Likely cause 1: The inter-site network path between the two FlashArrays is down. Likely cause 2: The FlashArray API credentials in the replication policy have expired or been rotated. Likely cause 3: The protector-engine cannot reach the FlashArray management IP (primary_fa_url or secondary_fa_url in the policy).

Fix:

  1. Verify network connectivity from the controller hosting protector-engine to both FlashArray management IPs.
  2. Confirm the replication link in the FlashArray management UI or via Pure1.
  3. If credentials were rotated, update the replication policy:
openstack dr policy update <pg-name-or-id> \
  --primary-fa-token "<new-token>" \
  --secondary-fa-token "<new-token>"
  1. If the primary site is genuinely unreachable (disaster scenario), use --force to bypass the failover_ready check — but understand this accepts the data_at_risk_seconds exposure reported in the health report.

Issue: RPO events accumulating rapidly

Symptom: openstack dr rpo-events list shows frequent violations even though the link appears connected.

Likely cause: Replication throughput is insufficient for the write workload on the protected volumes. replication_lag is consistently exceeding rpo_minutes × 60 between cycles.

Fix:

  1. Check throughput_mbps and iops in the health report during a violation period.
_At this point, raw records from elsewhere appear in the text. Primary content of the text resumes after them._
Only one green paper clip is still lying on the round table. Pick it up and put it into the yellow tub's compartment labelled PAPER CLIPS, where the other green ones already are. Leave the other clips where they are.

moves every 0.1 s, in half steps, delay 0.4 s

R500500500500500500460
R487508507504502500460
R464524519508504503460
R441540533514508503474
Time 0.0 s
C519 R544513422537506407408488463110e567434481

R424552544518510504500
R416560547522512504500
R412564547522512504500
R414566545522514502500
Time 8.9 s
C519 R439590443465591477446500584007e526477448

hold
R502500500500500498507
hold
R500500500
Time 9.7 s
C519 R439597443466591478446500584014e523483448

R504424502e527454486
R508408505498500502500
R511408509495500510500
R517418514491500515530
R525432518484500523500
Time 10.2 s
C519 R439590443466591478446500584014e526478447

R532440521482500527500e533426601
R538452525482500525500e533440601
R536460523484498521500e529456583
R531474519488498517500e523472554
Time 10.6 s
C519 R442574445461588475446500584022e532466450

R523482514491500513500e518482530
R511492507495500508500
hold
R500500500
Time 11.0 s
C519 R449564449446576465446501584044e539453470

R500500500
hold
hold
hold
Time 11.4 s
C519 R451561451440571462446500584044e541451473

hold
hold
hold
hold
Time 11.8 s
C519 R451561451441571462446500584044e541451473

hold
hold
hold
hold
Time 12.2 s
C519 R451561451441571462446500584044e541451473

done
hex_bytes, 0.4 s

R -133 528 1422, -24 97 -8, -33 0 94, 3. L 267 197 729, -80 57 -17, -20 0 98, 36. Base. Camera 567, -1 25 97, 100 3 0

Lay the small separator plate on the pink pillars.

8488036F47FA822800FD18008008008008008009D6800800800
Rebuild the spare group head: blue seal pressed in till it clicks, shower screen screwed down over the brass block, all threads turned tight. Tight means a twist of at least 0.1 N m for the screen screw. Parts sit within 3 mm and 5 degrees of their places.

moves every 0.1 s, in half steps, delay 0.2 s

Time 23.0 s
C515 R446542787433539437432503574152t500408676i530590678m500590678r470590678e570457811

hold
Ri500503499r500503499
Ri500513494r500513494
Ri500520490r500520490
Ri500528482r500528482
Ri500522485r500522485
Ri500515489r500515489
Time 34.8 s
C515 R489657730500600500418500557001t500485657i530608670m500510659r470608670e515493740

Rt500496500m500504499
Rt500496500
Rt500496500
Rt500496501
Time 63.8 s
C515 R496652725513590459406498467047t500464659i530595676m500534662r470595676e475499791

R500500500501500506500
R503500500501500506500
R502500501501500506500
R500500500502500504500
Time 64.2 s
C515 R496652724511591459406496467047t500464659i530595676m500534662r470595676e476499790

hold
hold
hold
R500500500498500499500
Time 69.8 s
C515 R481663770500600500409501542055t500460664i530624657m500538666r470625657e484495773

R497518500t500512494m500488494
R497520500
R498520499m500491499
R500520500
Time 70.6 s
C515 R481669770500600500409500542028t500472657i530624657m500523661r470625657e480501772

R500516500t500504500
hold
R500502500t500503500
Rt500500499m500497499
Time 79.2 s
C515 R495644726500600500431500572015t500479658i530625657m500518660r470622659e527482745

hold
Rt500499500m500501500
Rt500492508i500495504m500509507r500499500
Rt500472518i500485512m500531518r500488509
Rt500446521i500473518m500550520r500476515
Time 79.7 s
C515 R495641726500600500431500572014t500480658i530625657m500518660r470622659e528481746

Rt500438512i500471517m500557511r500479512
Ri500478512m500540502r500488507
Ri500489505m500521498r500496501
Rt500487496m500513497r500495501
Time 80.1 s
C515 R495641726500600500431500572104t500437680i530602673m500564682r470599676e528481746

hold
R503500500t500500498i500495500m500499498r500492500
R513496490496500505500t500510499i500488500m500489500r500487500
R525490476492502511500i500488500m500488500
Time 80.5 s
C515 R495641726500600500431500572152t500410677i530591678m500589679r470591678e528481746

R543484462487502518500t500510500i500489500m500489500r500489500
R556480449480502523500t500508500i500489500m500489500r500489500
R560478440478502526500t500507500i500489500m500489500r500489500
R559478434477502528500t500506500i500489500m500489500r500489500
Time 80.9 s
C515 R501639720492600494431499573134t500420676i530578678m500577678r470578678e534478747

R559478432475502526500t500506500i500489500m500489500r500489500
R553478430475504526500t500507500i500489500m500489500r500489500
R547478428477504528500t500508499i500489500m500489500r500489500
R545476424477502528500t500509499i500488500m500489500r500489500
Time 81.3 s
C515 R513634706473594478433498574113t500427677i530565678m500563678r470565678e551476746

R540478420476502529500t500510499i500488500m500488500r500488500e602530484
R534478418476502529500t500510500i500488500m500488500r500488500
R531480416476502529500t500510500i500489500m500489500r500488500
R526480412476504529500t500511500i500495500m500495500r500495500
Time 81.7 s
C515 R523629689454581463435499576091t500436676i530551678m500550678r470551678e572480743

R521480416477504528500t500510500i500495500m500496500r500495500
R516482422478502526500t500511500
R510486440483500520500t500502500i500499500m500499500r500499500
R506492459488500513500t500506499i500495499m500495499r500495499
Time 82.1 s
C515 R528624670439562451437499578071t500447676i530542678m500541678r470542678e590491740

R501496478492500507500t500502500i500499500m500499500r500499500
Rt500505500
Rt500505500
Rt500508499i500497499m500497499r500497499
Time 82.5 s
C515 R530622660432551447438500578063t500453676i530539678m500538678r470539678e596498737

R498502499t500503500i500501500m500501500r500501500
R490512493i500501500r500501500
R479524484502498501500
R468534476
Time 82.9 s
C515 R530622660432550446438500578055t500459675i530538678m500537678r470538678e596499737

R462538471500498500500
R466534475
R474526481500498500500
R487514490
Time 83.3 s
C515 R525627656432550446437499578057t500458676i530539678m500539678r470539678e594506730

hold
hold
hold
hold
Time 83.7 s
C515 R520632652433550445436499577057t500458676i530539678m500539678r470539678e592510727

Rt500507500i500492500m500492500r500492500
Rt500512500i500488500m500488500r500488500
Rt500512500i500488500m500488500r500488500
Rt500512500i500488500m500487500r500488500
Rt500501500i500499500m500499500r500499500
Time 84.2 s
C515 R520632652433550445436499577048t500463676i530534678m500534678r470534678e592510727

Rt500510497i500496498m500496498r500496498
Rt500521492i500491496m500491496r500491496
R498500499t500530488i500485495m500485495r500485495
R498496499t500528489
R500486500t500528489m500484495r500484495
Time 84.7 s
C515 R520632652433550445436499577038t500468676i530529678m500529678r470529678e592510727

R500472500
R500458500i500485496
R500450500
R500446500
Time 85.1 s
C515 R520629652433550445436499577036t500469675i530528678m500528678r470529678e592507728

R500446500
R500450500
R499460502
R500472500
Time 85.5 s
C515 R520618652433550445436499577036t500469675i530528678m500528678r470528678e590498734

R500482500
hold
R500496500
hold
Compare against your inter-site bandwidth budget.
  2. Consider increasing rpo_minutes in the replication policy to a value that matches your realistic replication window, or reduce the write workload on protected volumes.
  3. For async replication, ensure replication_interval is achievable given the data change rate.

Issue: Health endpoint returns 404 or 401

Symptom: Calling GET /v1/{tenant_id}/protection-groups/{pg_id}/health via curl returns HTTP 404 or 401.

Likely cause: Either the Protection Group ID or tenant ID in the URL is incorrect, the API version header is missing or too low, or the token has expired.

Fix:

# Verify the correct tenant ID
TENANT_ID=$(openstack --os-cloud site-a token issue -f value -c project_id)

# Verify the Protection Group exists and belongs to this tenant
openstack dr protection-group show <pg-name-or-id>

# Ensure you are sending the correct API version header
curl -H "OpenStack-API-Version: protector 1.2" ...

Issue: sync_status: out_of_sync after site recovered from unreachable state

Symptom: After a temporary network partition between sites, the protection group shows out_of_sync even though both sites are now reachable.

Likely cause: The metadata sync was blocked during the outage (by design — modifications are blocked when the peer site is unreachable). The protector-engine needs to reconcile state.

Fix: Force a metadata sync and then verify health:

openstack dr protection-group sync-force <pg-name-or-id>
openstack dr health show <pg-name-or-id>

Also verify that replication policies are consistent on both sites. If the engine detects a version mismatch during sync, it will log a conflict warning that requires manual resolution.